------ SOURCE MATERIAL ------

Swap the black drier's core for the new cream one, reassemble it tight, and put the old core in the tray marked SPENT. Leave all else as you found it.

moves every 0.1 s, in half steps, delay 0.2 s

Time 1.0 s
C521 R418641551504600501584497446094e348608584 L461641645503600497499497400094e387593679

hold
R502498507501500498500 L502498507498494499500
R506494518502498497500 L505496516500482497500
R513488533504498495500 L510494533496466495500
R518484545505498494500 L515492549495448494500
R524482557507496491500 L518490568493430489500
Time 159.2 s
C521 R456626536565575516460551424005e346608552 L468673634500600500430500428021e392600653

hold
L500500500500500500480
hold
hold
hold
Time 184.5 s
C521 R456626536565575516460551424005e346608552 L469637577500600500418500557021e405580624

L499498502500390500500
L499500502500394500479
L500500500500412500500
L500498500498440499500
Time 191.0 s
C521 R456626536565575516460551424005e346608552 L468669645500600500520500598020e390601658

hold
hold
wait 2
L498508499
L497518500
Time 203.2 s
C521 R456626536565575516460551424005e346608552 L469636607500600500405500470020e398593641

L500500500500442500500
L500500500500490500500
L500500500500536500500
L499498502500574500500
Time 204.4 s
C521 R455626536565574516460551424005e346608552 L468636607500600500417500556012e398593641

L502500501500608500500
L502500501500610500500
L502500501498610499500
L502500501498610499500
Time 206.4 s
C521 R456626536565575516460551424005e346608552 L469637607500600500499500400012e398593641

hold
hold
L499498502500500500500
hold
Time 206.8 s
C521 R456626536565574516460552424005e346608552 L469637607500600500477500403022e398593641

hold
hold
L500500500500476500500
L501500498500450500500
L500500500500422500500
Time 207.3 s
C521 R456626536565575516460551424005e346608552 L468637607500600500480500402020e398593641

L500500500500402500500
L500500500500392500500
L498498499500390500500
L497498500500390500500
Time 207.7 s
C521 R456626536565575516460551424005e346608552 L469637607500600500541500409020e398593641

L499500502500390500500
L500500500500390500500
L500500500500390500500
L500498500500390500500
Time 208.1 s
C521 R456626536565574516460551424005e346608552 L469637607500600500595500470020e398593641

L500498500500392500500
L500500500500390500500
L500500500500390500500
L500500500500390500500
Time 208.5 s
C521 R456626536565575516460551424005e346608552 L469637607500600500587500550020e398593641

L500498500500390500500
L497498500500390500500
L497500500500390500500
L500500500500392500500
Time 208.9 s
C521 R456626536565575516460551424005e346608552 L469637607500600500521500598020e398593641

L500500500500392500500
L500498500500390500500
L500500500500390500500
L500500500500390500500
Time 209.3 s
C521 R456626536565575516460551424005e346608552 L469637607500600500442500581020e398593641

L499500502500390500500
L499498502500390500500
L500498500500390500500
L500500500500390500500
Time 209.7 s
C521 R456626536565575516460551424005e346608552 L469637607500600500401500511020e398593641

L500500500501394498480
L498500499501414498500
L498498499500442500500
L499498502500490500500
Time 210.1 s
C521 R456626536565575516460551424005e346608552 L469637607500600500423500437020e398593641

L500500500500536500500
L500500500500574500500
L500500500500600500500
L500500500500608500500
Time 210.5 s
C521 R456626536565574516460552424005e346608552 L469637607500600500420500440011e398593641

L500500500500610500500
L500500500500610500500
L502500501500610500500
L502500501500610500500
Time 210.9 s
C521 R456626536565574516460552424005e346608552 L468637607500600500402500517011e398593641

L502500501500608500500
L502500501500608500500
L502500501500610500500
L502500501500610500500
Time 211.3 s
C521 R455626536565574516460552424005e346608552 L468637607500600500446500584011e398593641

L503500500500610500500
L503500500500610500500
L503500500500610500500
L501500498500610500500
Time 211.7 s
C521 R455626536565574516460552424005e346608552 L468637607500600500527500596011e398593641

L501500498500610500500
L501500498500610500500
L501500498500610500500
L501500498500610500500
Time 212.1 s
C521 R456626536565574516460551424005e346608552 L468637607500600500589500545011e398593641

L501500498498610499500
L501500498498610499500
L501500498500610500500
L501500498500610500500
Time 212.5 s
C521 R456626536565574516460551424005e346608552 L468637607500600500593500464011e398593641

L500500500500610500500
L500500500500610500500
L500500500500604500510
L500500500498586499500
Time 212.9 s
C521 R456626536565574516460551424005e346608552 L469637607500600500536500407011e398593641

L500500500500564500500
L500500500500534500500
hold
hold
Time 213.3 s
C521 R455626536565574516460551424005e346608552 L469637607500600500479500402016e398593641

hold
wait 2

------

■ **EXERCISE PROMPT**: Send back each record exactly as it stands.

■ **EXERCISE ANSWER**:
Swap the black drier's core for the new cream one, reassemble it tight, and put the old core in the tray marked SPENT. Leave all else as you found it.

moves every 0.1 s, in half steps, delay 0.2 s

Time 1.0 s
C521 R418641551504600501584497446094e348608584 L461641645503600497499497400094e387593679

hold
R502498507501500498500 L502498507498494499500
R506494518502498497500 L505496516500482497500
R513488533504498495500 L510494533496466495500
R518484545505498494500 L515492549495448494500
R524482557507496491500 L518490568493430489500
Time 159.2 s
C521 R456626536565575516460551424005e346608552 L468673634500600500430500428021e392600653

hold
L500500500500500500480
hold
hold
hold
Time 184.5 s
C521 R456626536565575516460551424005e346608552 L469637577500600500418500557021e405580624

L499498502500390500500
L499500502500394500479
L500500500500412500500
L500498500498440499500
Time 191.0 s
C521 R456626536565575516460551424005e346608552 L468669645500600500520500598020e390601658

hold
hold
wait 2
L498508499
L497518500
Time 203.2 s
C521 R456626536565575516460551424005e346608552 L469636607500600500405500470020e398593641

L500500500500442500500
L500500500500490500500
L500500500500536500500
L499498502500574500500
Time 204.4 s
C521 R455626536565574516460551424005e346608552 L468636607500600500417500556012e398593641

L502500501500608500500
L502500501500610500500
L502500501498610499500
L502500501498610499500
Time 206.4 s
C521 R456626536565575516460551424005e346608552 L469637607500600500499500400012e398593641

hold
hold
L499498502500500500500
hold
Time 206.8 s
C521 R456626536565574516460552424005e346608552 L469637607500600500477500403022e398593641

hold
hold
L500500500500476500500
L501500498500450500500
L500500500500422500500
Time 207.3 s
C521 R456626536565575516460551424005e346608552 L468637607500600500480500402020e398593641

L500500500500402500500
L500500500500392500500
L498498499500390500500
L497498500500390500500
Time 207.7 s
C521 R456626536565575516460551424005e346608552 L469637607500600500541500409020e398593641

L499500502500390500500
L500500500500390500500
L500500500500390500500
L500498500500390500500
Time 208.1 s
C521 R456626536565574516460551424005e346608552 L469637607500600500595500470020e398593641

L500498500500392500500
L500500500500390500500
L500500500500390500500
L500500500500390500500
Time 208.5 s
C521 R456626536565575516460551424005e346608552 L469637607500600500587500550020e398593641

L500498500500390500500
L497498500500390500500
L497500500500390500500
L500500500500392500500
Time 208.9 s
C521 R456626536565575516460551424005e346608552 L469637607500600500521500598020e398593641

L500500500500392500500
L500498500500390500500
L500500500500390500500
L500500500500390500500
Time 209.3 s
C521 R456626536565575516460551424005e346608552 L469637607500600500442500581020e398593641

L499500502500390500500
L499498502500390500500
L500498500500390500500
L500500500500390500500
Time 209.7 s
C521 R456626536565575516460551424005e346608552 L469637607500600500401500511020e398593641

L500500500501394498480
L498500499501414498500
L498498499500442500500
L499498502500490500500
Time 210.1 s
C521 R456626536565575516460551424005e346608552 L469637607500600500423500437020e398593641

L500500500500536500500
L500500500500574500500
L500500500500600500500
L500500500500608500500
Time 210.5 s
C521 R456626536565574516460552424005e346608552 L469637607500600500420500440011e398593641

L500500500500610500500
L500500500500610500500
L502500501500610500500
L502500501500610500500
Time 210.9 s
C521 R456626536565574516460552424005e346608552 L468637607500600500402500517011e398593641

L502500501500608500500
L502500501500608500500
L502500501500610500500
L502500501500610500500
Time 211.3 s
C521 R455626536565574516460552424005e346608552 L468637607500600500446500584011e398593641

L503500500500610500500
L503500500500610500500
L503500500500610500500
L501500498500610500500
Time 211.7 s
C521 R455626536565574516460552424005e346608552 L468637607500600500527500596011e398593641

L501500498500610500500
L501500498500610500500
L501500498500610500500
L501500498500610500500
Time 212.1 s
C521 R456626536565574516460551424005e346608552 L468637607500600500589500545011e398593641

L501500498498610499500
L501500498498610499500
L501500498500610500500
L501500498500610500500
Time 212.5 s
C521 R456626536565574516460551424005e346608552 L468637607500600500593500464011e398593641

L500500500500610500500
L500500500500610500500
L500500500500604500510
L500500500498586499500
Time 212.9 s
C521 R456626536565574516460551424005e346608552 L469637607500600500536500407011e398593641

L500500500500564500500
L500500500500534500500
hold
hold
Time 213.3 s
C521 R455626536565574516460551424005e346608552 L469637607500600500479500402016e398593641

hold
wait 2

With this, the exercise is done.